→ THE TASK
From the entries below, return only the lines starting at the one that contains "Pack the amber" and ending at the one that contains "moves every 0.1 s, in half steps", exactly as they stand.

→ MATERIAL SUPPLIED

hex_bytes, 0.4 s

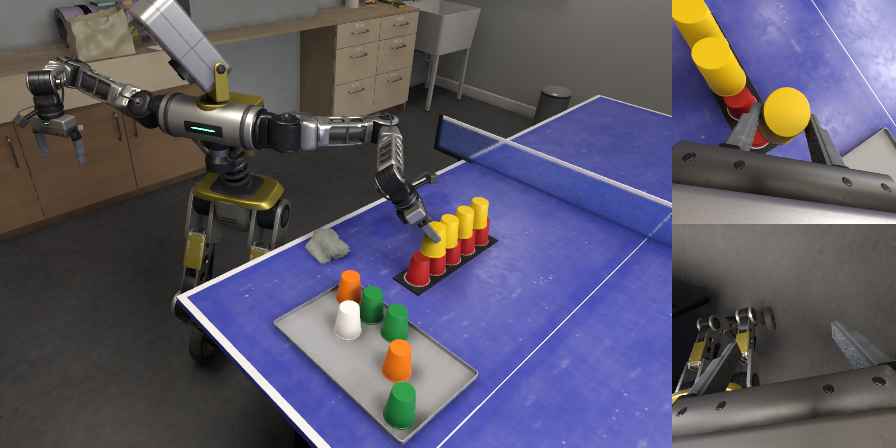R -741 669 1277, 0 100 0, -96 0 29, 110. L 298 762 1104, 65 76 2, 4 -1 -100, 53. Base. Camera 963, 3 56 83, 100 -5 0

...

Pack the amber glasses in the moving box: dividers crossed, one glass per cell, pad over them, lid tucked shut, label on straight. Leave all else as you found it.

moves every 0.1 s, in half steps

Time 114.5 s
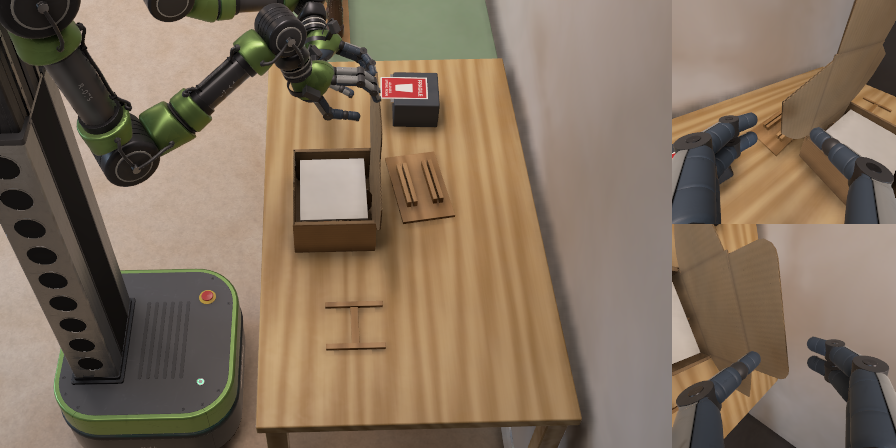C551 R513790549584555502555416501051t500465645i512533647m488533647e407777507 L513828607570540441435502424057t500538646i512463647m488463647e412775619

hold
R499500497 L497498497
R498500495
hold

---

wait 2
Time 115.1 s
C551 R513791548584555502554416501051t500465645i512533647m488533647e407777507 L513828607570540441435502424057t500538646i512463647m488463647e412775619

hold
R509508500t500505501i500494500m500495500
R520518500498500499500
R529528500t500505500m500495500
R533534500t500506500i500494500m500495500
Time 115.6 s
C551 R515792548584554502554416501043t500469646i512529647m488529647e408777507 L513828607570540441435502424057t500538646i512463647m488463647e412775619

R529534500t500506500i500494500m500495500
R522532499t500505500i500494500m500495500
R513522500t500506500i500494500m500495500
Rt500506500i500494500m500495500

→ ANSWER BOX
Pack the amber glasses in the moving box: dividers crossed, one glass per cell, pad over them, lid tucked shut, label on straight. Leave all else as you found it.

moves every 0.1 s, in half steps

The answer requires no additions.